First Look at the Data
Let’s explore what we’ve loaded. The .head() method shows the first few rows:
df.head()| country | continent | year | lifeExp | pop | gdpPercap | |
|---|---|---|---|---|---|---|
| 0 | Afghanistan | Asia | 1952 | 28.801 | 8425333 | 779.445314 |
| 1 | Afghanistan | Asia | 1957 | 30.332 | 9240934 | 820.853030 |
| 2 | Afghanistan | Asia | 1962 | 31.997 | 10267083 | 853.100710 |
| 3 | Afghanistan | Asia | 1967 | 34.020 | 11537966 | 836.197138 |
| 4 | Afghanistan | Asia | 1972 | 36.088 | 13079460 | 739.981106 |
We can see that our DataFrame contains information about countries, including their continent, year, life expectancy, population, and GDP per capita.
To see the last few rows instead, use .tail():
df.tail()| country | continent | year | lifeExp | pop | gdpPercap | |
|---|---|---|---|---|---|---|
| 1699 | Zimbabwe | Africa | 1987 | 62.351 | 9216418 | 706.157306 |
| 1700 | Zimbabwe | Africa | 1992 | 60.377 | 10704340 | 693.420786 |
| 1701 | Zimbabwe | Africa | 1997 | 46.809 | 11404948 | 792.449960 |
| 1702 | Zimbabwe | Africa | 2002 | 39.989 | 11926563 | 672.038623 |
| 1703 | Zimbabwe | Africa | 2007 | 43.487 | 12311143 | 469.709298 |
Understanding DataFrame Structure
To get a comprehensive overview of our data’s structure, we use .info():
df.info()<class 'pandas.core.frame.DataFrame'>
RangeIndex: 1704 entries, 0 to 1703
Data columns (total 6 columns):
# Column Non-Null Count Dtype
--- ------ -------------- -----
0 country 1704 non-null object
1 continent 1704 non-null object
2 year 1704 non-null int64
3 lifeExp 1704 non-null float64
4 pop 1704 non-null int64
5 gdpPercap 1704 non-null float64
dtypes: float64(2), int64(2), object(2)
memory usage: 80.0+ KB
This tells us:
- The number of rows (entries) and columns
- The names of each column
- The data type of each column (e.g., object for text, int64 for integers, float64 for decimals)

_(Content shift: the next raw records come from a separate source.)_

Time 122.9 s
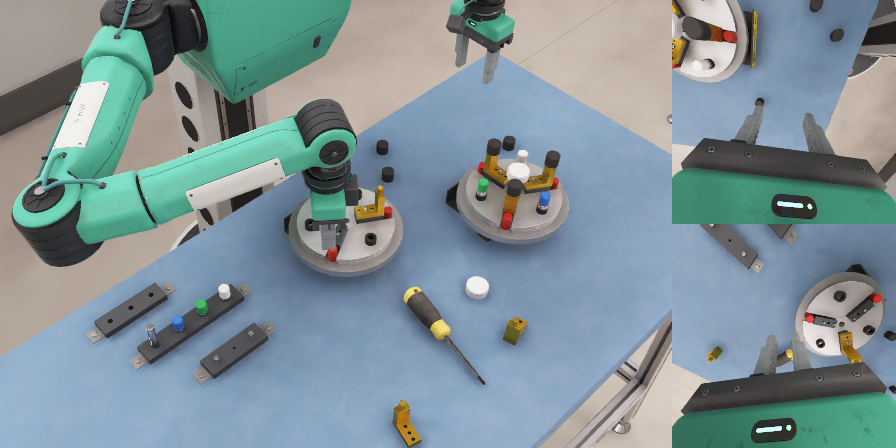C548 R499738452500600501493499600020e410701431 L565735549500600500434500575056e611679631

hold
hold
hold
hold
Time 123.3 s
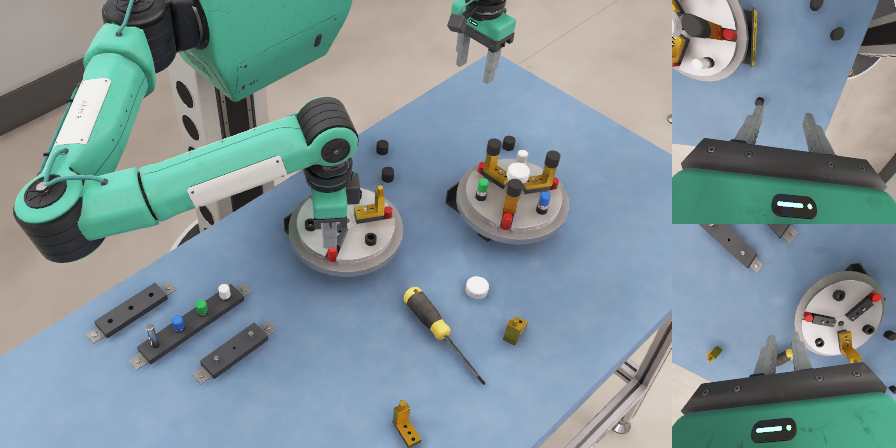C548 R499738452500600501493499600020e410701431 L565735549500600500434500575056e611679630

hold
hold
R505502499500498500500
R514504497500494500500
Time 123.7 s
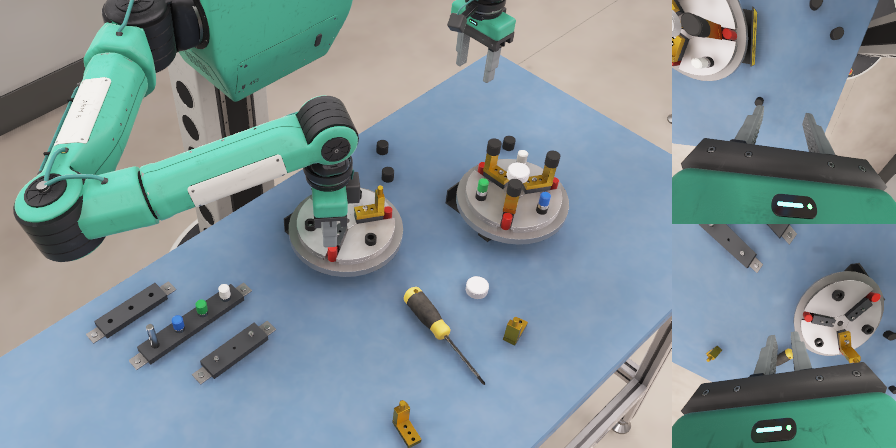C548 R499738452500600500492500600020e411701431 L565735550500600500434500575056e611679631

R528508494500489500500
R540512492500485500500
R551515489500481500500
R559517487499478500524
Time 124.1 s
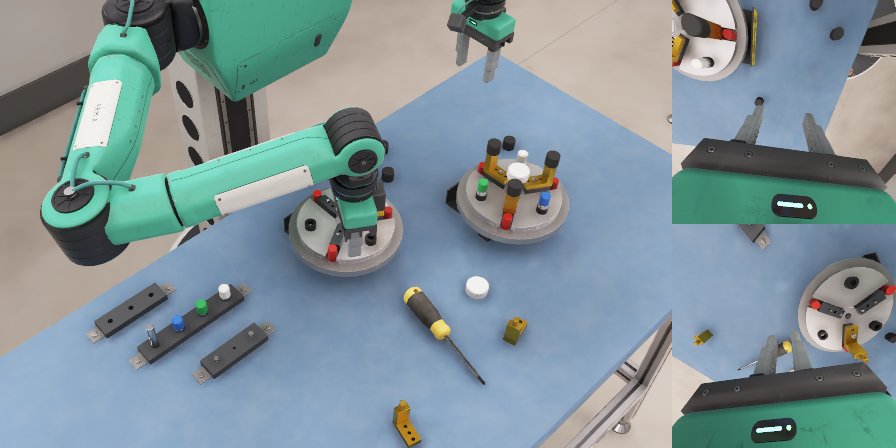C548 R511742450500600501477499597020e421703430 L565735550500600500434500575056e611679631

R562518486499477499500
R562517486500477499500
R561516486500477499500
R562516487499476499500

- Whether there are any missing values
- How much memory the DataFrame uses
We can also access specific information:
# Get column names
print("Columns:", df.columns.tolist())
# Get the shape (rows, columns)
print("Shape:", df.shape)
# Get data types
print("\nData types:")
print(df.dtypes)Columns: ['country', 'continent', 'year', 'lifeExp', 'pop', 'gdpPercap']
Shape: (1704, 6)
Data types:
country object
continent object
year int64
lifeExp float64
pop int64
gdpPercap float64
dtype: object
Exploratory Data Analysis
Now that we’ve loaded our data, let’s explore it more deeply. Exploratory Data Analysis (EDA) helps us understand what’s in our data and identify patterns, outliers, or issues.
DataFrame Anatomy
A DataFrame is a 2-dimensional table with rows and columns. Each column is actually a Series (pandas’ 1-dimensional data structure). Think of it like a spreadsheet where each column can contain different types of data.
Summary Statistics
The .describe() method provides summary statistics for numerical columns:
df.describe()| year | lifeExp | pop | gdpPercap | |
|---|---|---|---|---|
| count | 1704.00000 | 1704.000000 | 1.704000e+03 | 1704.000000 |
| mean | 1979.50000 | 59.474439 | 2.960121e+07 | 7215.327081 |
| std | 17.26533 | 12.917107 | 1.061579e+08 | 9857.454543 |
| min | 1952.00000 | 23.599000 | 6.001100e+04 | 241.165876 |
| 25% | 1965.75000 | 48.198000 | 2.793664e+06 | 1202.060309 |
| 50% | 1979.50000 | 60.712500 | 7.023596e+06 | 3531.846988 |
| 75% | 1993.25000 | 70.845500 | 1.958522e+07 | 9325.462346 |
| max | 2007.00000 | 82.603000 | 1.318683e+09 | 113523.132900 |
This gives us the count, mean, standard deviation, minimum, quartiles, and maximum for each numeric column.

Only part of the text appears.